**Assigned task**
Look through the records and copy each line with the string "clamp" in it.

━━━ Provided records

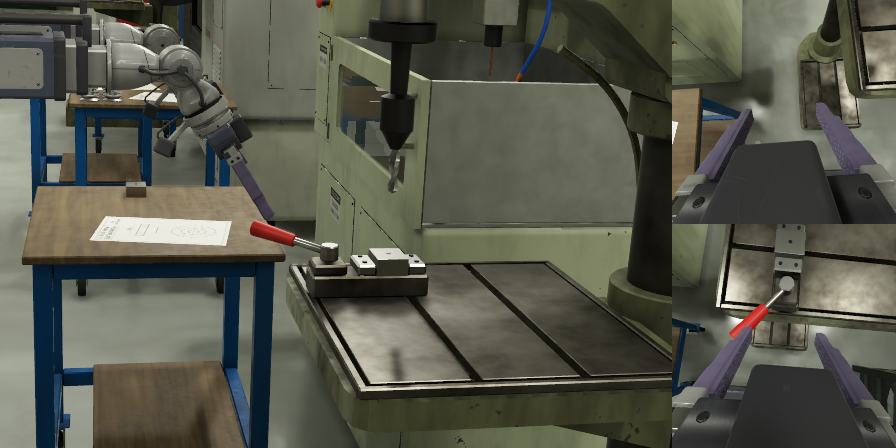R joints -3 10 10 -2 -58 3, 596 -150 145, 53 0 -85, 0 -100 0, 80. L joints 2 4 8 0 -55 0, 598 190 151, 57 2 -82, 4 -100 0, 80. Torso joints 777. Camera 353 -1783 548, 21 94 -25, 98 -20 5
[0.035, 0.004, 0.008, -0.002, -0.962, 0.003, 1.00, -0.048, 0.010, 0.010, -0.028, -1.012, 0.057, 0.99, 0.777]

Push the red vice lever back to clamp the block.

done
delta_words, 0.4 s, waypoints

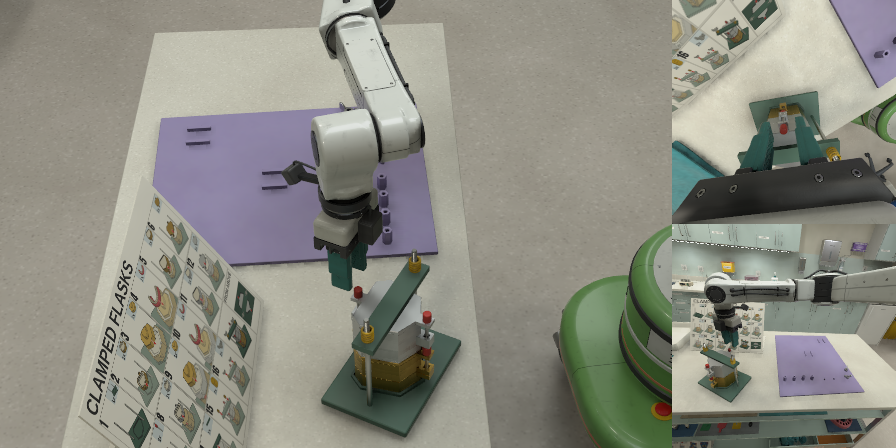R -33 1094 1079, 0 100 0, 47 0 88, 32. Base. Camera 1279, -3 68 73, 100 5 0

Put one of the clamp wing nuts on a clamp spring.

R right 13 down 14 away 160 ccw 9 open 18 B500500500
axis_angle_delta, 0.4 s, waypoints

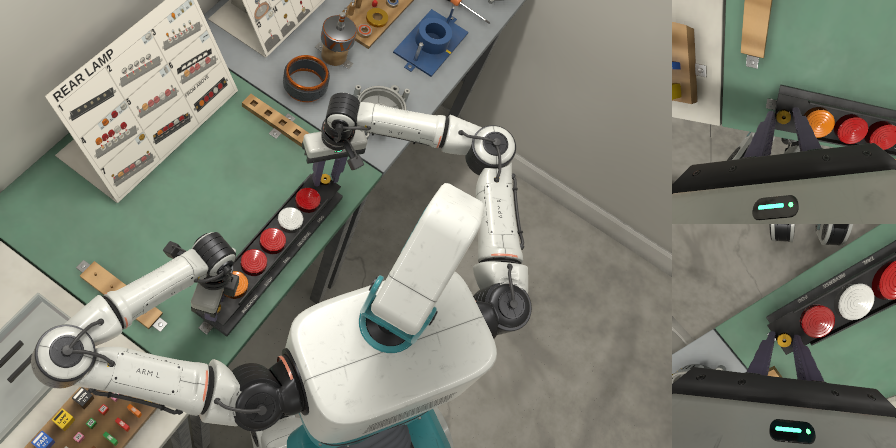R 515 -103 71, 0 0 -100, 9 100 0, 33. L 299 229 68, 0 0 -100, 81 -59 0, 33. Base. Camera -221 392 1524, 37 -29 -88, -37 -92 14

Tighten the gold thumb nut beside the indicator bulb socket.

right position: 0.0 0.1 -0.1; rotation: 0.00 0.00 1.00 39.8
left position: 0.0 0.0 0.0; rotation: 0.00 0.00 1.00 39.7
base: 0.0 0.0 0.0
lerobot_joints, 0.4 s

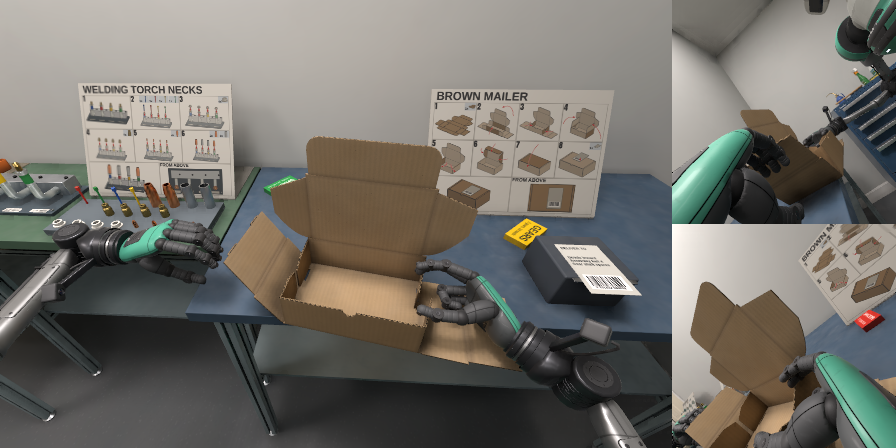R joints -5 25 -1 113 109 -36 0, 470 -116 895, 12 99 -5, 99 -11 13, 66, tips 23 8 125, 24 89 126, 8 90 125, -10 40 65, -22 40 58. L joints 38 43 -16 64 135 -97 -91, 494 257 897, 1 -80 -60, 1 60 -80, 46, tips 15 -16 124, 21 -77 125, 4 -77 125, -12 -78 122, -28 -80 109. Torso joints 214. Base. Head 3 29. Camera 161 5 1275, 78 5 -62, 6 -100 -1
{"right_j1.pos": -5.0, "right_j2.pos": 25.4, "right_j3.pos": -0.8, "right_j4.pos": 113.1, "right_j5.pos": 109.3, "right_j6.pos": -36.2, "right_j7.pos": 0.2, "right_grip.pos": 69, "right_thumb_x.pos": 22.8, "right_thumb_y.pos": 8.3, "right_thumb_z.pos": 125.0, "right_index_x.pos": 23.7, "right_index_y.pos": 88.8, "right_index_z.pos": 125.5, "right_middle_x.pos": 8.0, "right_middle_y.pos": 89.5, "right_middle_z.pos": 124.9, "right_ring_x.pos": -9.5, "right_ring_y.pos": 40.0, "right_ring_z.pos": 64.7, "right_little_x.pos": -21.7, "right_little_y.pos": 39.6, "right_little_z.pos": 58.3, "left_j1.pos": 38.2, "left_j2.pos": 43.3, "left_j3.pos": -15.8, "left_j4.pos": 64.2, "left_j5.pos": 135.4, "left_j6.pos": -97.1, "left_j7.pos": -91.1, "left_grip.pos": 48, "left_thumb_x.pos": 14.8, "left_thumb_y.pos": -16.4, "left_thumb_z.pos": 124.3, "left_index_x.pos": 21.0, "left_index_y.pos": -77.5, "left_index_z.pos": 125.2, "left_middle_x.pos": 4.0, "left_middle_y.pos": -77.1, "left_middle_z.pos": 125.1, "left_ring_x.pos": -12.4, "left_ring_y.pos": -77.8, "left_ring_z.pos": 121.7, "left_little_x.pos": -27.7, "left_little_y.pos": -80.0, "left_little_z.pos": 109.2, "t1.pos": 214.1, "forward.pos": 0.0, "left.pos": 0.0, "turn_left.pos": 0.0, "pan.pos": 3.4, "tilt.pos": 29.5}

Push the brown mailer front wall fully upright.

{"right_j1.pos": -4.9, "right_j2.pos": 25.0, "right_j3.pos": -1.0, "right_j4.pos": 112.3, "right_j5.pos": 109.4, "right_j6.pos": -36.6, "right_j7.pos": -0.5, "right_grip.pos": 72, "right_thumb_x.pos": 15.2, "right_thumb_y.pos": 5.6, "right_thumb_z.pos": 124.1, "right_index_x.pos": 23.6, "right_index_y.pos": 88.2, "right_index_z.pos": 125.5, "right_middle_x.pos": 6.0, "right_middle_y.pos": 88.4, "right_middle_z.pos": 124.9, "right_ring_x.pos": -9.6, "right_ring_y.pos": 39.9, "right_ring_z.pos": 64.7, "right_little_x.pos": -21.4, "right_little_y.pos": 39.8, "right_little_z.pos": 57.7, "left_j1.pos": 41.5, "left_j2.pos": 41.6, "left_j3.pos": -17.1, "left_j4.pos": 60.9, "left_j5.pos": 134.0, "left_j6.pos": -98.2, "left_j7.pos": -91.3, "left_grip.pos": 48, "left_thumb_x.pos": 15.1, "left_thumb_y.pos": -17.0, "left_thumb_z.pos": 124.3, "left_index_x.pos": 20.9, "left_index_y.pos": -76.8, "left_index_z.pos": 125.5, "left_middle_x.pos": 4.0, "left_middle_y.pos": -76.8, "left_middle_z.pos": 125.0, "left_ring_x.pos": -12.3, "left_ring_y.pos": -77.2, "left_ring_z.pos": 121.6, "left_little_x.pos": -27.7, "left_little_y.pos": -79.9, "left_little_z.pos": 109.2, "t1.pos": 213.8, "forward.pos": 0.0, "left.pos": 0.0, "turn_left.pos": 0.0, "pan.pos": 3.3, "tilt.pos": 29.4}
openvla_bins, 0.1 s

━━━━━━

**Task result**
Push the red vice lever back to clamp the block.
Put one of the clamp wing nuts on a clamp spring.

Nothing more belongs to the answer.